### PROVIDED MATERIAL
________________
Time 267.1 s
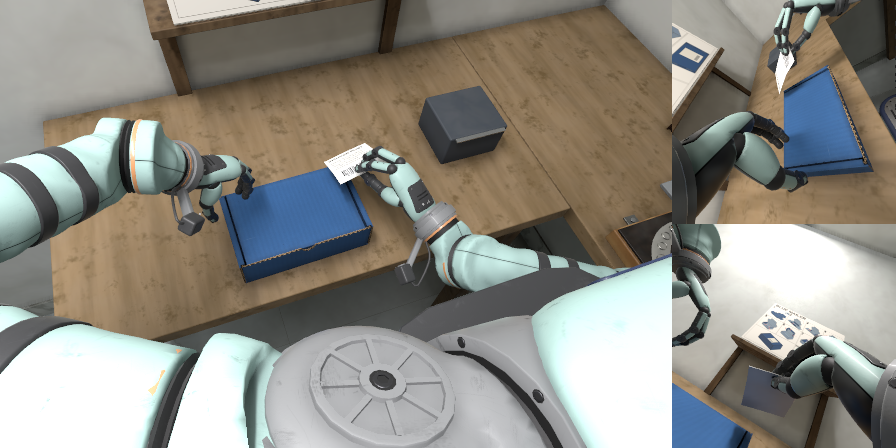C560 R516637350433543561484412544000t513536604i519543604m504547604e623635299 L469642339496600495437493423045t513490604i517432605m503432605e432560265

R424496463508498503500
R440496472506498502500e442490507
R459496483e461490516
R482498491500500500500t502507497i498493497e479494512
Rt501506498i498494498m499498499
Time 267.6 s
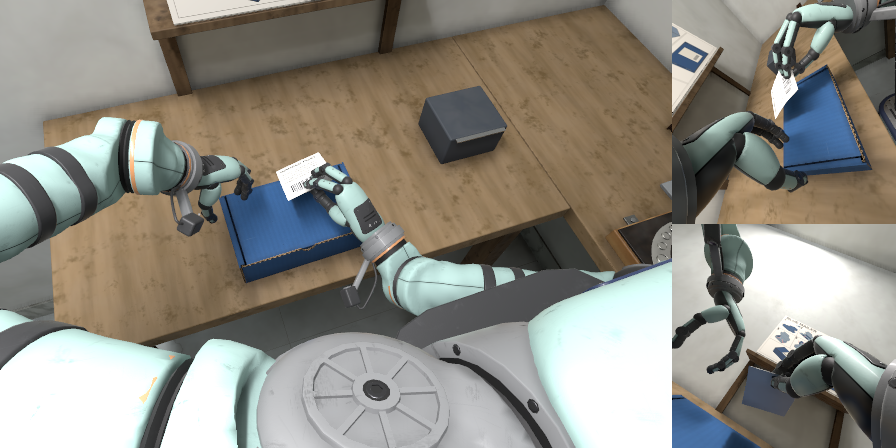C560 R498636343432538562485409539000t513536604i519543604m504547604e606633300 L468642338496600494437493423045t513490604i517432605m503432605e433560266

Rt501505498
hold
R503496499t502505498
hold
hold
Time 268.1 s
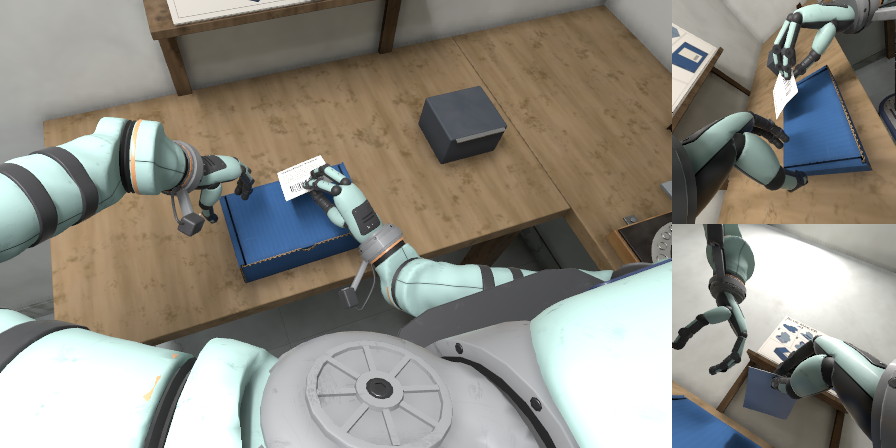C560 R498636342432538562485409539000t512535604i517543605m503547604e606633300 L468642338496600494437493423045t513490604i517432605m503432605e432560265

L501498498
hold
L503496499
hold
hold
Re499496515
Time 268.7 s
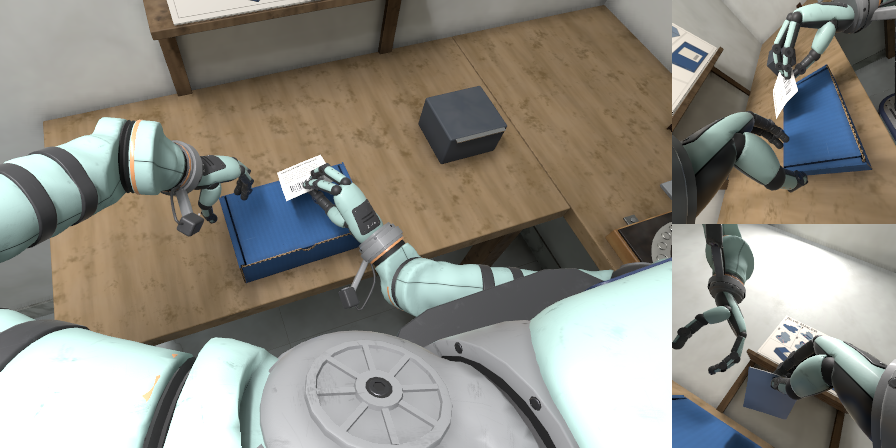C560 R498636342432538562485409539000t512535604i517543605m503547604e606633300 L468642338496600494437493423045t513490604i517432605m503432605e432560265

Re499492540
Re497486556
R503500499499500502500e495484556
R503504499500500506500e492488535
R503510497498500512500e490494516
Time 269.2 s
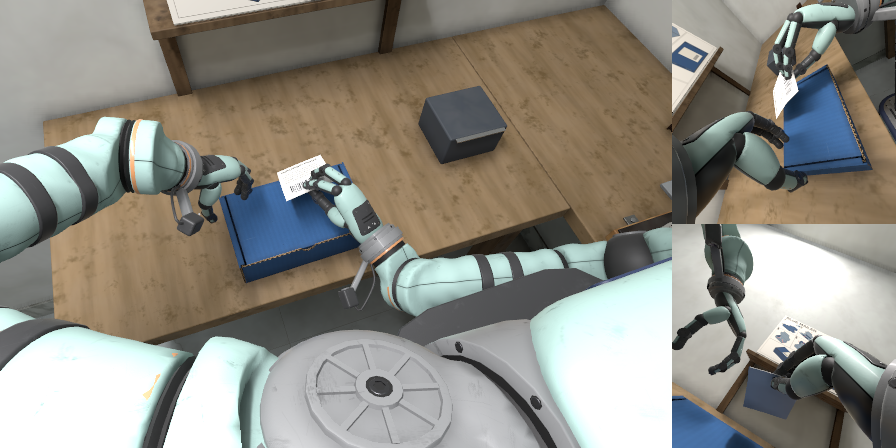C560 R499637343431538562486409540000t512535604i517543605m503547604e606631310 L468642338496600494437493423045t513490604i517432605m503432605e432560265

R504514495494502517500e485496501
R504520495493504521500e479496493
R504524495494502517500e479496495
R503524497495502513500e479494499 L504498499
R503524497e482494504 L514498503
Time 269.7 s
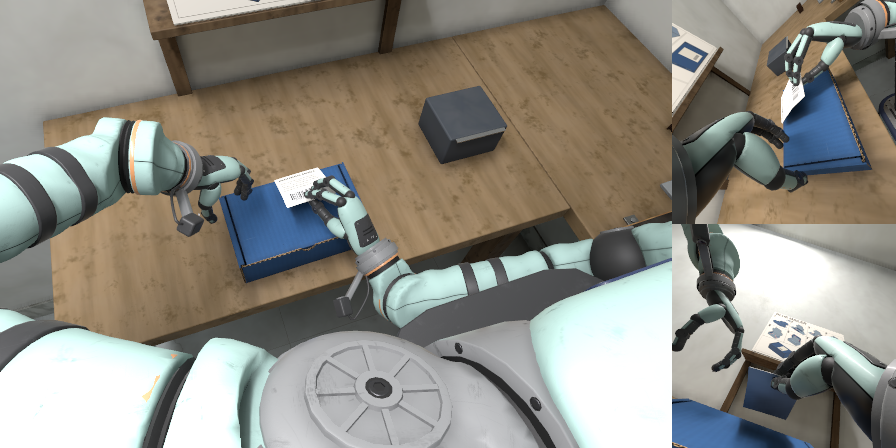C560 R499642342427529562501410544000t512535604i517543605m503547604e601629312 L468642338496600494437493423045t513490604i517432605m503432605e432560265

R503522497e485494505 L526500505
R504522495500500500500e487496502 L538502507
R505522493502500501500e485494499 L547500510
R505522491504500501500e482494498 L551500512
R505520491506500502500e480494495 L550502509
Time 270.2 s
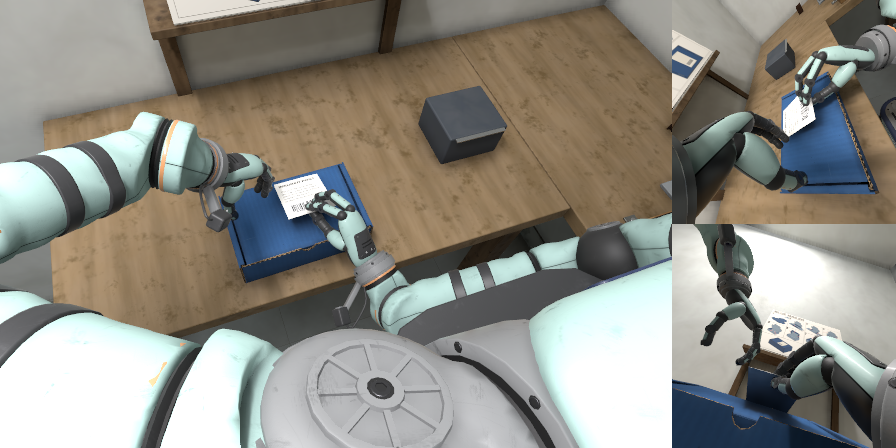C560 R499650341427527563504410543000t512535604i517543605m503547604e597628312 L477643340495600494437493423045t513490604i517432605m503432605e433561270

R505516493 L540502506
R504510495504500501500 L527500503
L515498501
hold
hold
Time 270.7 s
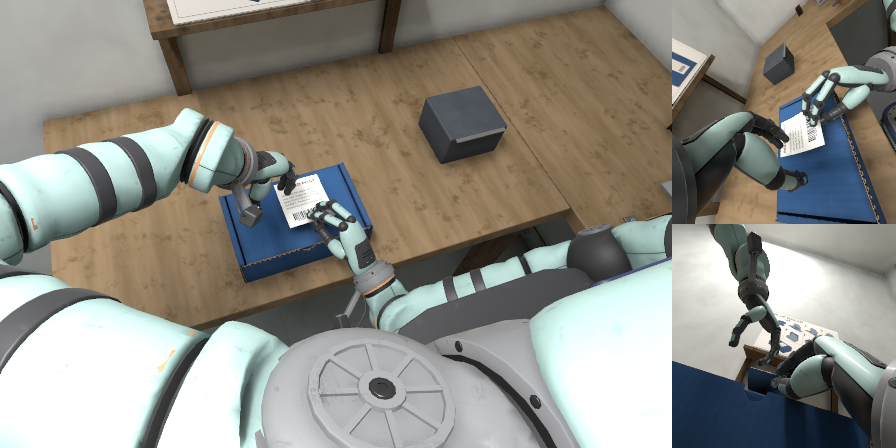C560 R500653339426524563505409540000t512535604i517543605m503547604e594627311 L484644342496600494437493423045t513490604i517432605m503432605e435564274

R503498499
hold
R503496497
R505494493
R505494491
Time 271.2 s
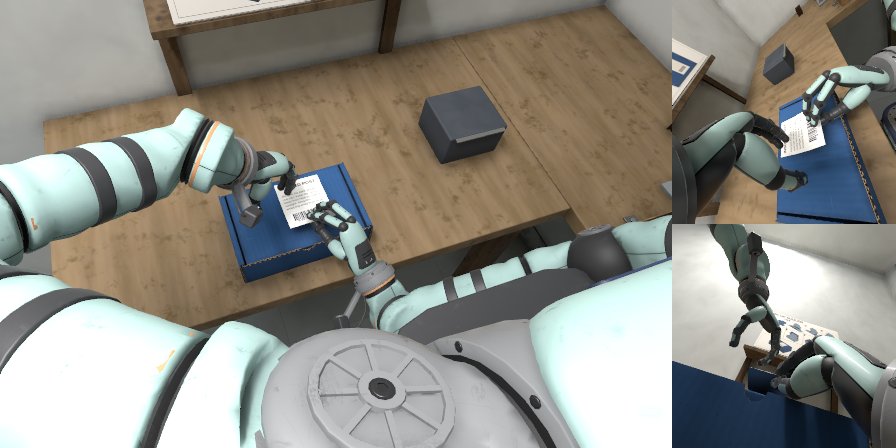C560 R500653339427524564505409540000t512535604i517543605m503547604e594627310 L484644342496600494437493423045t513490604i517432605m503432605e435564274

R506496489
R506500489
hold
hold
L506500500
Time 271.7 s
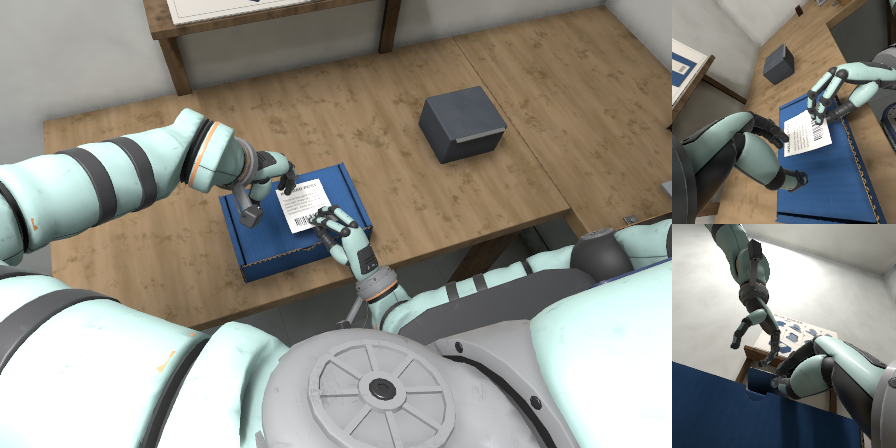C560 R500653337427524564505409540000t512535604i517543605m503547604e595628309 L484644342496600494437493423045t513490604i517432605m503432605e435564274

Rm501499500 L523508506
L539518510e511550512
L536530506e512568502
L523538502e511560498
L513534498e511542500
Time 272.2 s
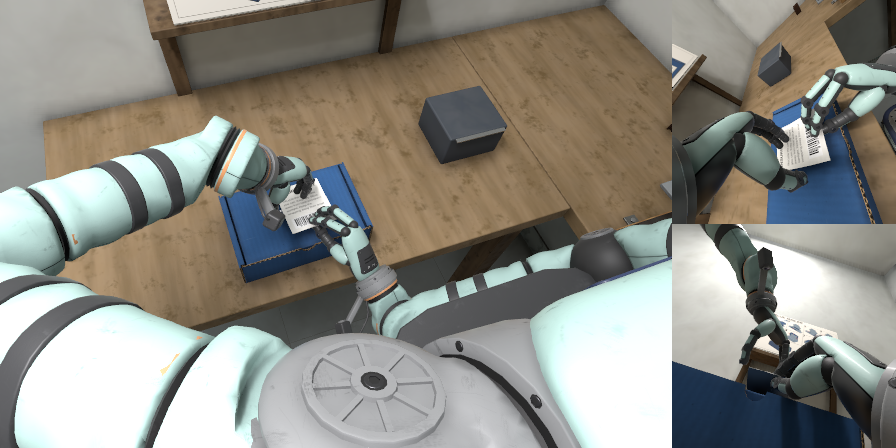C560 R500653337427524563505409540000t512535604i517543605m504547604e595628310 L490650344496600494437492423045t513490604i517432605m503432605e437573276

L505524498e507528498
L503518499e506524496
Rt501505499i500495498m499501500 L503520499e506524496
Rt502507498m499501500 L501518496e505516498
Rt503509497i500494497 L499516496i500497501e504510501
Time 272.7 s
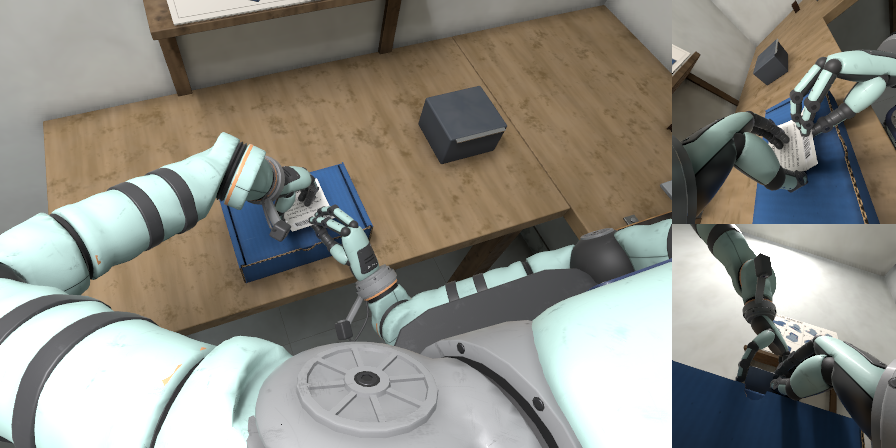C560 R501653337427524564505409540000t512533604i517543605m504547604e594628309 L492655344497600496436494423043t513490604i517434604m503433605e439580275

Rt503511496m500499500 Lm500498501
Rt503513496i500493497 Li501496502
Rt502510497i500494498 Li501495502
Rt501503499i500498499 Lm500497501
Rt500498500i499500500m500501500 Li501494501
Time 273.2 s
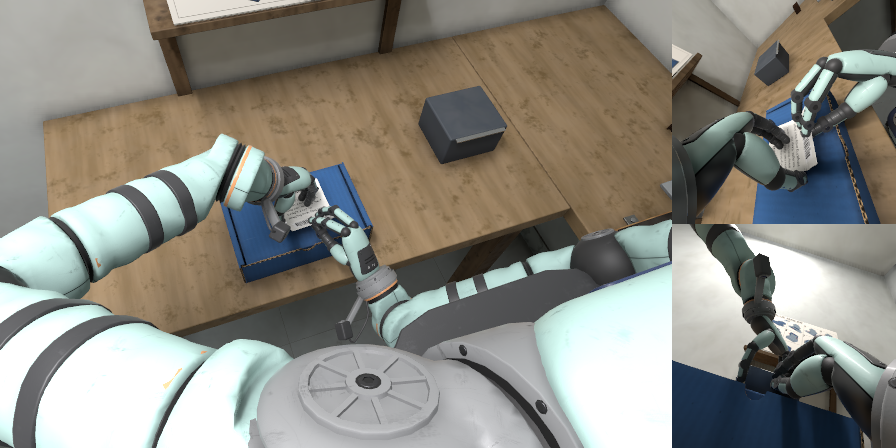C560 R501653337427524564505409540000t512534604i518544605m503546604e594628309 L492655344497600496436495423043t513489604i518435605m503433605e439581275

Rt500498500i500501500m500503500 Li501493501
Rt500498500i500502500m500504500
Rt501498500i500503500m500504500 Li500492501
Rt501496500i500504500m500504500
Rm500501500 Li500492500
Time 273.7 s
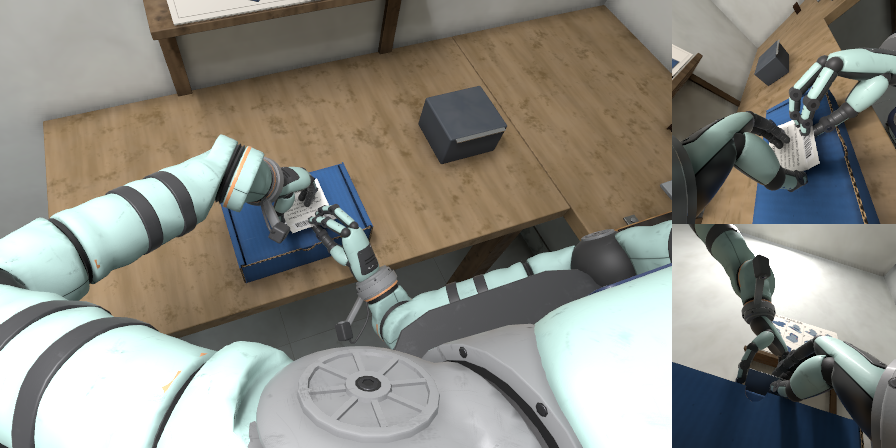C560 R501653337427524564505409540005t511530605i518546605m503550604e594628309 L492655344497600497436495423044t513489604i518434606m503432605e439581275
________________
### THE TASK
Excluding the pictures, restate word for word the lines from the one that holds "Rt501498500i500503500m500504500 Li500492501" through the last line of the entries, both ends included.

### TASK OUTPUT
Rt501498500i500503500m500504500 Li500492501
Rt501496500i500504500m500504500
Rm500501500 Li500492500
Time 273.7 s
C560 R501653337427524564505409540005t511530605i518546605m503550604e594628309 L492655344497600497436495423044t513489604i518434606m503432605e439581275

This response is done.